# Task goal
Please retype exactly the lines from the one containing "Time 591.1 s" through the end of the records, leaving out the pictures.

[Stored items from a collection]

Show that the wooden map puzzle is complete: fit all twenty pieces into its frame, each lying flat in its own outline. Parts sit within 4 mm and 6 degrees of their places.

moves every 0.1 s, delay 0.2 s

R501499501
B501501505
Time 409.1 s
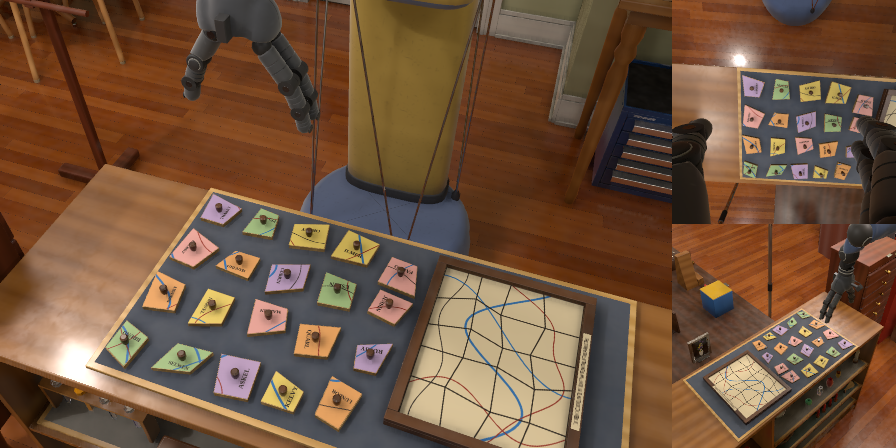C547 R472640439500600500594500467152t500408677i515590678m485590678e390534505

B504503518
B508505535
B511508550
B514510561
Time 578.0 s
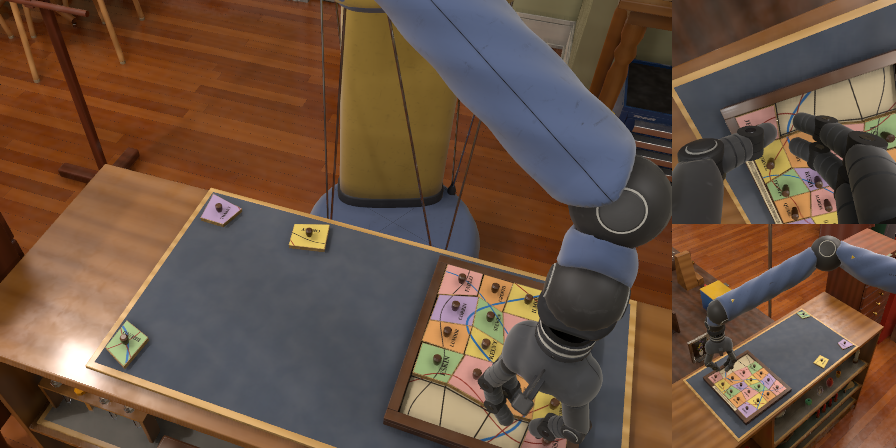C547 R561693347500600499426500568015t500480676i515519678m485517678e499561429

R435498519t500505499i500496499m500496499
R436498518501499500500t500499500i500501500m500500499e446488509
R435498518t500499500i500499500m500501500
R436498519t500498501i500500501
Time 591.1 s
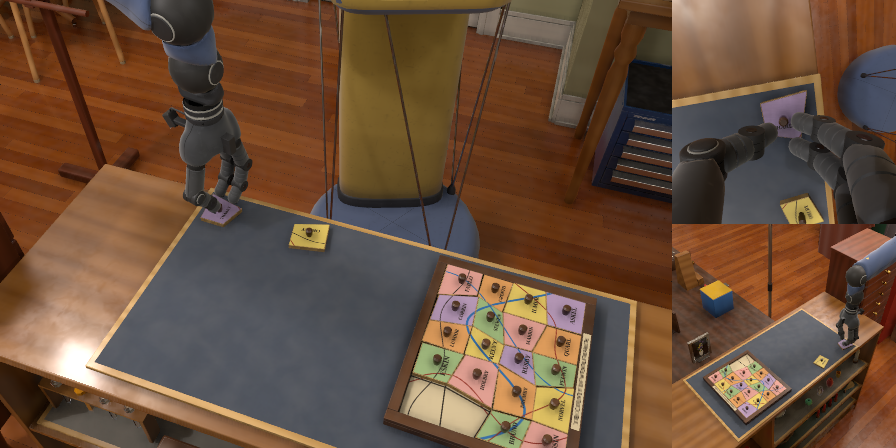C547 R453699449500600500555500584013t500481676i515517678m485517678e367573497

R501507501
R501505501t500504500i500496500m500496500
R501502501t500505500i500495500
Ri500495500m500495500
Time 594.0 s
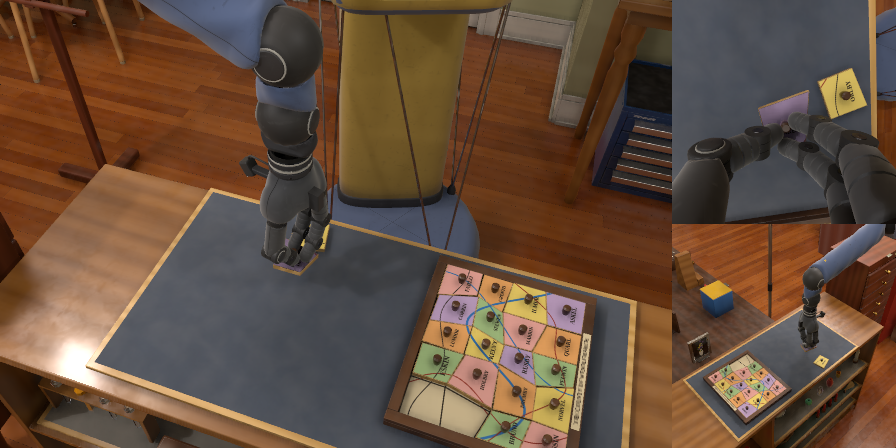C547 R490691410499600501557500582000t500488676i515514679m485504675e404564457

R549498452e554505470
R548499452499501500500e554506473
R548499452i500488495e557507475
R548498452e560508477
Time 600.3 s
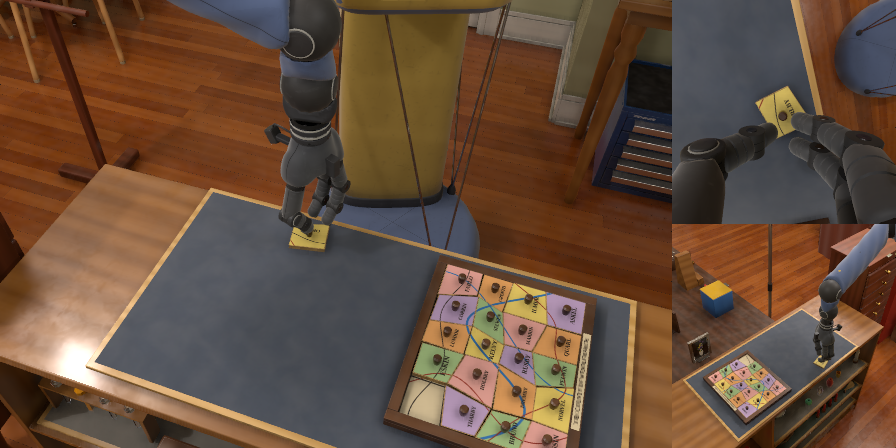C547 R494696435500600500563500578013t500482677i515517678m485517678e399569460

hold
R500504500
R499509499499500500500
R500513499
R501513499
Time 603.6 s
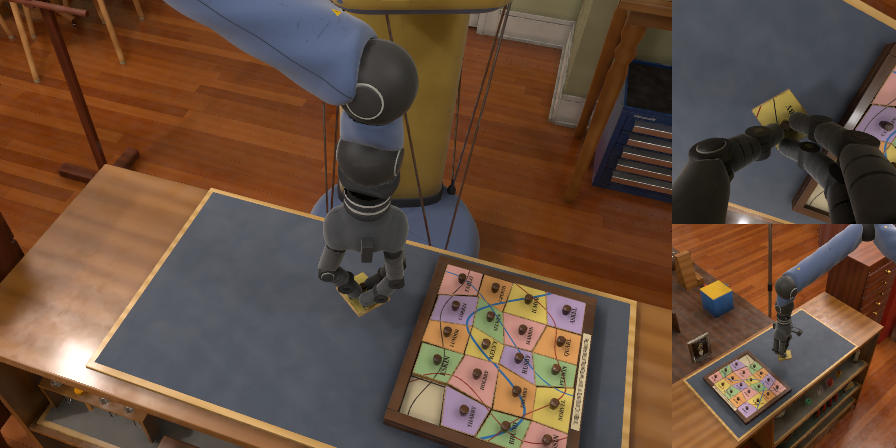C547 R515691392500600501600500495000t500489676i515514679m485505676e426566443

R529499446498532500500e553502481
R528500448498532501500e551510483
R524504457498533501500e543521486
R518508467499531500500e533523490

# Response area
Time 591.1 s
C547 R453699449500600500555500584013t500481676i515517678m485517678e367573497

R501507501
R501505501t500504500i500496500m500496500
R501502501t500505500i500495500
Ri500495500m500495500
Time 594.0 s
C547 R490691410499600501557500582000t500488676i515514679m485504675e404564457

R549498452e554505470
R548499452499501500500e554506473
R548499452i500488495e557507475
R548498452e560508477
Time 600.3 s
C547 R494696435500600500563500578013t500482677i515517678m485517678e399569460

hold
R500504500
R499509499499500500500
R500513499
R501513499
Time 603.6 s
C547 R515691392500600501600500495000t500489676i515514679m485505676e426566443

R529499446498532500500e553502481
R528500448498532501500e551510483
R524504457498533501500e543521486
R518508467499531500500e533523490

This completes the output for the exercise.